Okay! Too cute! Got it. Here’s the final program with some clean up here and there:

  1 use std::fs::File;
  2 use std::path::Path;
  3 use std::error::Error;
  4 use std::io::BufReader;
  5 use std::io::BufRead;
  6 use std::collections::HashMap;
  7 use std::io::stdin;
  8
  9 fn sort_str(s: &String) -> String {
 10         let mut v: Vec<char> = s.chars().collect();
 11         v.sort();
 12         v.into_iter().collect()
 13 }
 14
 15 fn main() {
 16         let path = Path::new("../word.lst");
 17         let file = match File::open(&path) {
 18                 Err(why) => panic!("failed to open {}: {}", path.display(),
 19                     Error::description(&why)),
 20                 Ok(f) => f,
 21         };
 22
 23         let b = BufReader::new(file);
 24
 25         let mut dict: HashMap<String, Vec<String>> = HashMap::new();
 26
 27         for line in b.lines() {
 28                 let s = line.unwrap();
 29                 dict.entry(sort_str(&s)).or_insert(Vec::new()).push(s);
 30         }
 31
 32         let sin = stdin();
 33
 34         for line in sin.lock().lines() {
 35                 let s = line.unwrap();
 36
 37                 match dict.get(&sort_str(&s)) {
 38                         Some(v) => {
 39                                 print!("anagrams for {}: ", s);
 40                                 for a in v {
 41                                         print!("{} ", a);
 42                                 }
 43                                 println!("");
 44                         },
 45                         _ => println!("no dice"),
 46                 }
 47         }
 48 }

Lessons

Rust is not Python.
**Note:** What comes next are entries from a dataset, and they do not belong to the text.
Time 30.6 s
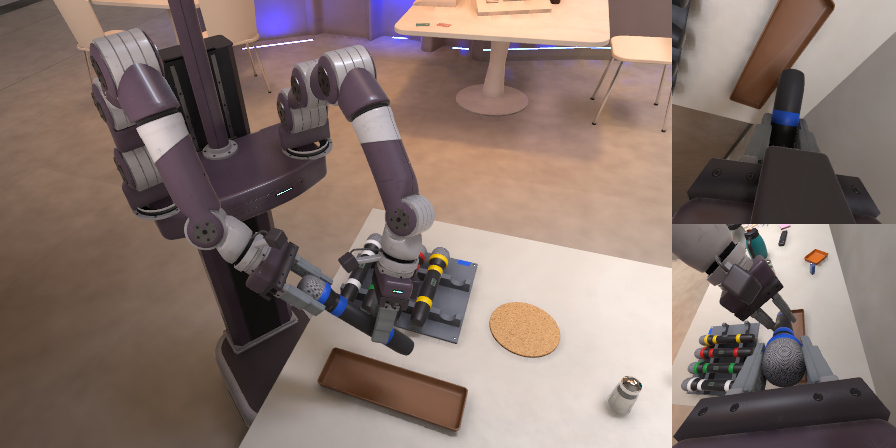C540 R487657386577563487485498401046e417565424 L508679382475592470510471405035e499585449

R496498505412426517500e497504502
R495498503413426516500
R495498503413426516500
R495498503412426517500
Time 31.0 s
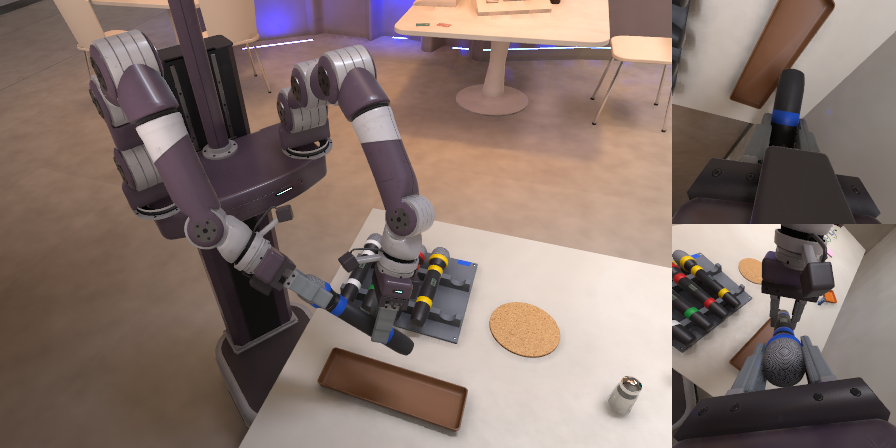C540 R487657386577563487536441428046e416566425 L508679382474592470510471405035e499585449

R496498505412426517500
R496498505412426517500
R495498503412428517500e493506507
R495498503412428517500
I knew that Rust wasn’t Python… or Java, or Perl, etc. But it still took me a while to remember and embrace that. You have to think about memory management even when you get to do less of it explicitly. For programs with messy notions of data ownership I can see Rust making for significantly cleaner code, easier to understand, and more approachable to new engineers. The concepts of ownership, borrowing, and mutability aren’t “like” anything. It took the mistakes of that first program to teach me that. Hopefully you can skip straight to your second Rust program.

Postscript

Before I posted this I received some suggestions from my colleagues at Delphix about how to improve the final code. I resolved to focus on the process—the journey if you will—rather than the result. That said I now realize that I was myself a victim of learning from some poor examples (from stack overflow in particular). There’s nothing more durable than poor but serviceable examples; we’ve all seen inefficient copy/pasta littered throughout a code base. So with the help again from John Ericson and the Twitterverse at large here’s my final version as a github gist (if I was going to do it over again I’d stick each revision in github for easier navigation). Happy copying!

Posted on June 22, 2015 at 7:07 pm by ahl · Permalink
In: Software · Tagged with: ,

16 Responses

Subscribe to comments via RSS

  1. Written by Rudolf
    on June 23, 2015 at 12:46 am
    Permalink

    It looks like some more documenting or a different library API is needed. I stumbled on a simple program earlier today in just the same way as you and it’s hard to see how and why the data ownership works as it does. Your blog post and code examples should be included as part of the Rust tutorial to show the evolution of coding in Rust.

  2. Written by Havvy
    on June 23, 2015 at 2:46 am
    Permalink

    “This was wrong because we need to pass s as a reference or else its borrowed and destroyed;”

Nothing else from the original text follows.